Mas  é preciso que se diga que ele é resultado direto da opção consciente e fria, tanto do período ilegítimo de Temer, quanto do período sombrio e pestilento de Bolsonaro.
 
E se é tirado de milhões o direito inerente de sonhar, lhes é tirado também uma parte importante daquilo que lhes dá desejo de vida.
 
Um contingente de milhões de brasileiros não tem mais alegria, não tem mais espontaneidade viva, não tem mais brilho nos olhos.
 
Lhes sufocaram algo que fora conquistado recentemente - sua capacidade de se auto-afirmar como pessoas dignas de cidadania, tanto quanto qualquer outra pessoa que seja ou esteja em uma condição social muito mais favorável.
 
A fome, portanto, mina a subsistência e comprime o sonho que move todo ser humano.
 
Atacar essa perversidade é uma tarefa obrigatória de quem vê a vida por outro viés.
 
Não é uma questão de dó ou pena.
 
É uma questão de enfrentamento duro e visceral, e de impor derrota, contra todos os fatores e os setores sociais que promovem essa crueldade.
 
A fome impede de sonhar.
 
Mas a gente tem que pegar no talo tudo que a promove.
 
E arrancar com firmeza.
 
Ao trabalho.

 

Este artigo é de responsabilidade exclusiva do seu autor, não representando necessariamente a opinião do portal.

 

Comentários

Perfeita.a tua análise!

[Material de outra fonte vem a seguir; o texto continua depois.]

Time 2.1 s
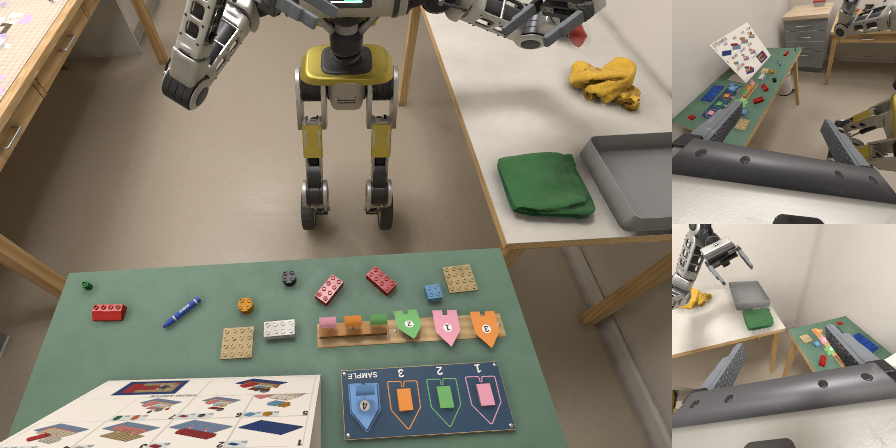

Conseguisse, com muita sensibilidade, traduzir o sentimento de quem não sabe o dia de amanhã! "de sonhar e de querer, de pensar de forma não-afllita"! Essa aflição mata toda a dignidade das passoas, humilha e atinge em cheio a alegria e a capacidade de se enxergar como cidadão! É o pior dos ataques!

Mara Rosana Rosa - 11/04/2021 14h50

Quando eu me formei jornalista, o orador da turma, mencionou em seu discurso um texto de Eduardo Galeano (do Livro dos Abraços), que versa sobre o Direito de Sonhar, o qual logo no início fala que não consta entre os trinta direitos humanos, proclamados pelas Nações Unidas... Teu texto, Paulo, me fez refletir sobre isso, justamente quando esse direito é negado, pelo fato de não se ter o essencial para subsistência humana - o alimento, a comida na mesa. Como sonhar se não se tem o que comer? Perde-se a dignidade humana, perde - se o mínimo que um cidadão deve ter, o direito de sonhar com uma vida melhor... Temos mesmo muito trabalho pela frente para reconquistar esse direito. Avante! Muito bom texto, reflexivo e realista.